A recent Federal Reserve Bank of Minneapolis study corroborates these conclusions. Using a longitudinal survey, the study found that 24.1% of people who have contracted Covid-19 experienced symptoms for three months or more, which the author defined as long Covid.  And according to the Centers for Disease Control and Prevention, about 70% of Americans have contracted Covid-19. If 24.1% of them have had long Covid, 34 million working-age Americans have, at some point, had long Covid.

The Minneapolis Fed study also found that 50% of respondents had recovered from long Covid. If we exclude that 50%, we are left with around 17 million people who may currently have long Covid—very near the estimate of 16.3 million.

The Brookings recent study also reports that mild symptoms, employer accommodations, or significant financial need can all keep people with long Covid employed. But in many cases, long Covid impacts work. Understanding that impact requires additional data points:

  • First, we need to know what percentage of people with long Covid have left the workforce or reduced their work hours. Estimates vary.  Citing several other studies in the U.S. and Great Britain, Brookings concludes that of the 16.3 million working-age Americans with long Covid, we can assume 12.2 million were in the labor force.
  • We also need to calculate the reduced hours of the people with long Covid who kept working. The Minneapolis Fed study found that, on average, they reduced their hours by 10 hours a week; using that number and a 40-hour work week, we can assume that these workers reduced their hours by 25%.  Using the Minneapolis Fed, and different data from two other studies on the extent of work reductions gives us 2 million, 3 million, and 4 million full-time equivalent workers out of the labor force due to long Covid, respectively. The midpoint of this range—3 million full-time equivalent workers—is 1.8% of the entire U.S. civilian labor force.
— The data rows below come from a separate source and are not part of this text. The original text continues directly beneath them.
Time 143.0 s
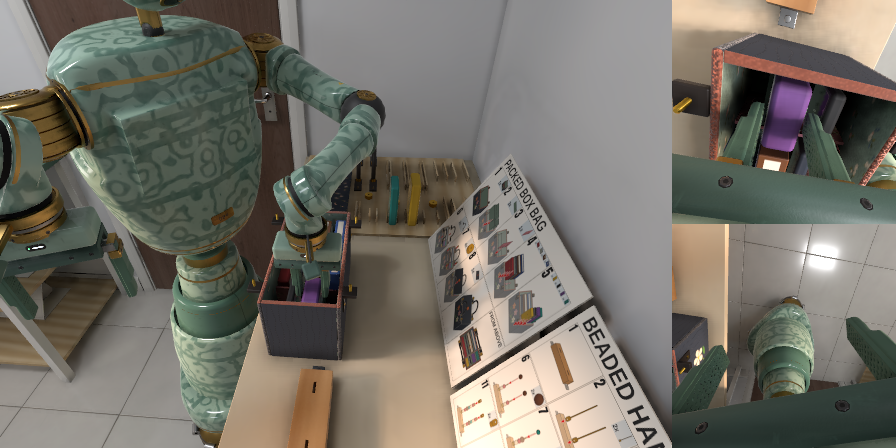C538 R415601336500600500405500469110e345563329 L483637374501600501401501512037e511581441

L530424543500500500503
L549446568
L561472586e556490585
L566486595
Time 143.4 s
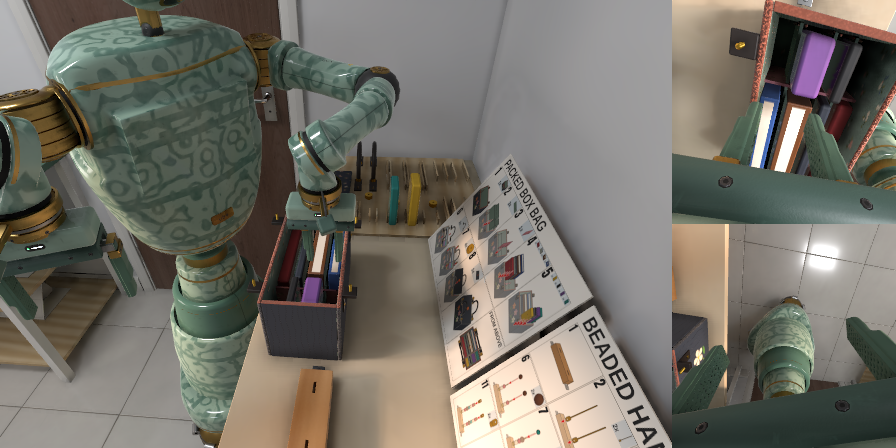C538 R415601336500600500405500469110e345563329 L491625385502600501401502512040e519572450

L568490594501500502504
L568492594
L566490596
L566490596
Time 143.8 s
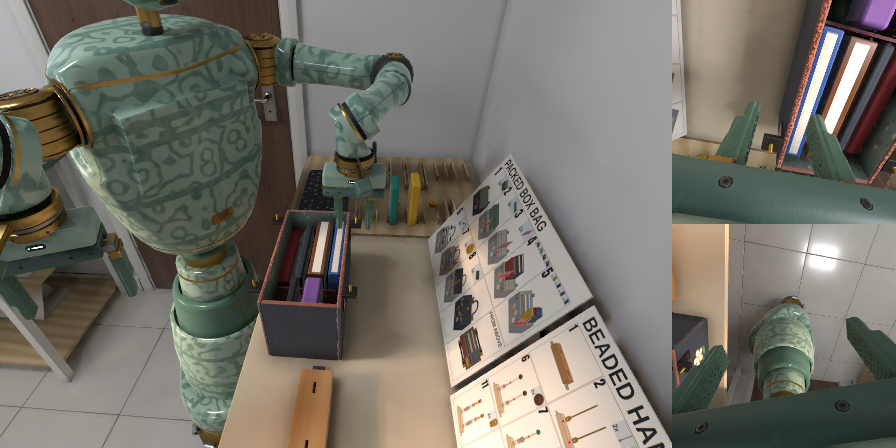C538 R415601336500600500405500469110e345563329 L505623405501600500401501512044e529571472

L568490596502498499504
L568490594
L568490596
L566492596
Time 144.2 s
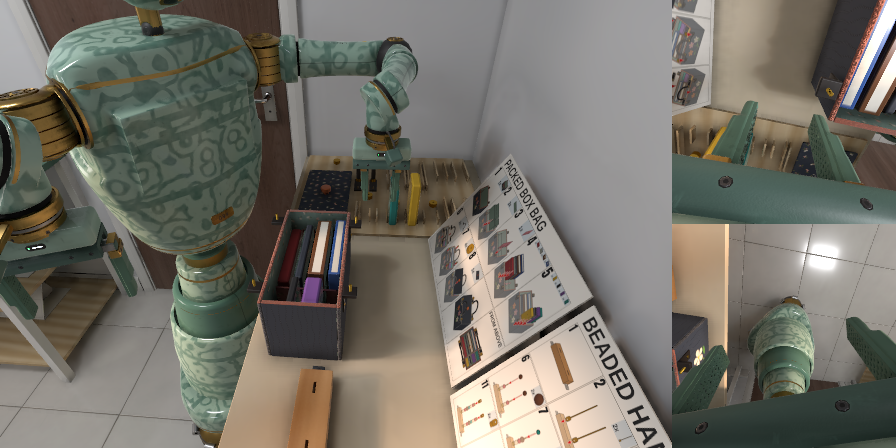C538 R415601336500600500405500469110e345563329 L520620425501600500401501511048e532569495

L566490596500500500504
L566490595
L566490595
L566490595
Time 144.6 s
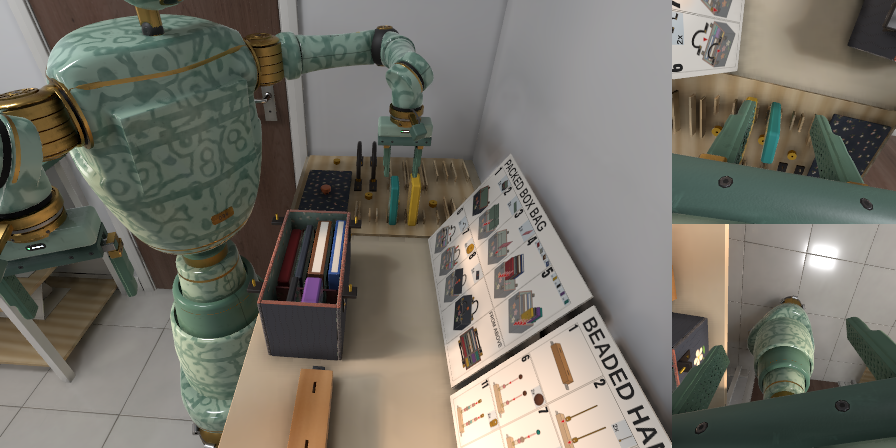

This may sound unbelievably high, but it is not inconsistent with the experiences of comparable economies. For example, a Bank of England representative recently stated that labor force participation has dropped by around 1.3% across the entire 16- to 64-year-old population and that the majority of that impact is from the rise in long-term sickness suspected to be long Covid. Meanwhile, one-quarter of UK companies cite long Covid as one of the main causes of long-term staff absence.
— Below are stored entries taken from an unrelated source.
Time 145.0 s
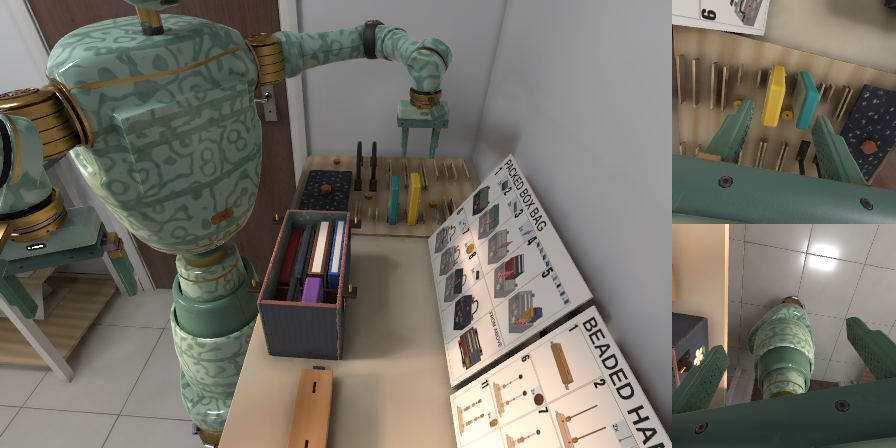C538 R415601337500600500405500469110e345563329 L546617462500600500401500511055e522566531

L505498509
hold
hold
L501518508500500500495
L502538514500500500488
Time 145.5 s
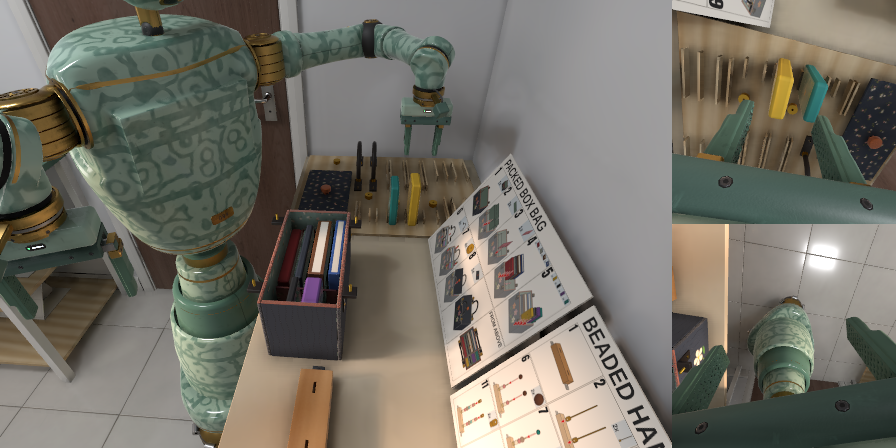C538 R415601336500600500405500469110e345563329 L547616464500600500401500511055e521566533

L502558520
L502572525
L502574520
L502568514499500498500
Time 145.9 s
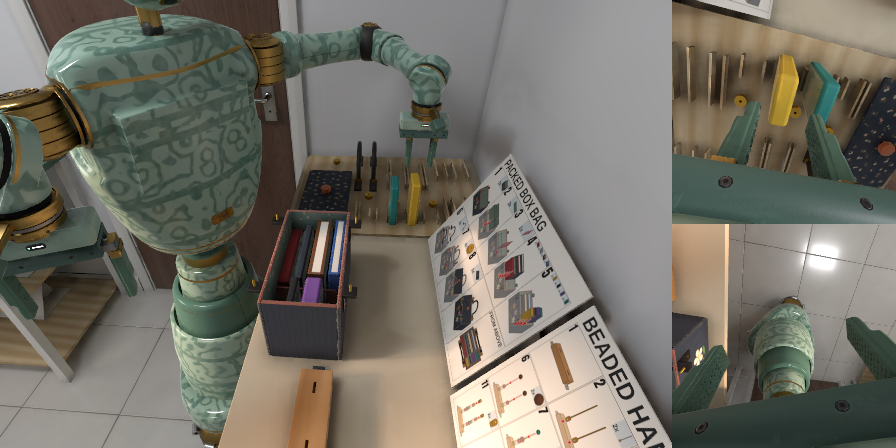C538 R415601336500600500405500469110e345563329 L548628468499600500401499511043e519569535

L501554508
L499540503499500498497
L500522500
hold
It is also consistent with the current labor market experience in the U.S., where employers in face-to-face industries such as education, transportation, food service, hospitality, and health and social care are facing persistent labor shortages.

Editor’s comments: While this academic report is focused on economics, it raises an important perspective on assessing public health risks.  This report and its finding are already being seen by many experts as pathfinding in that it proposes an outline of the extent of long Covid that even now appears to be unreasonably larger than suspected.  It challenges prior assumptions and is encouraging further research to refute or confirm these conclusions.  The public has been told there is a shortage of teachers because of the pressures of culture wars, and frustrations over Covid restrictions.  What if many teachers are leaving their profession because of chronic disabilities not before seen as related to long Covid?  Has long Covid played a factor in the shortage of hotel and restaurant workers?  Truck drivers?  How will individuals assess their personal risks differently if this theory turns out to be true – if there really are increased long-term health risks than from what is now seen as an easily treated minor disease?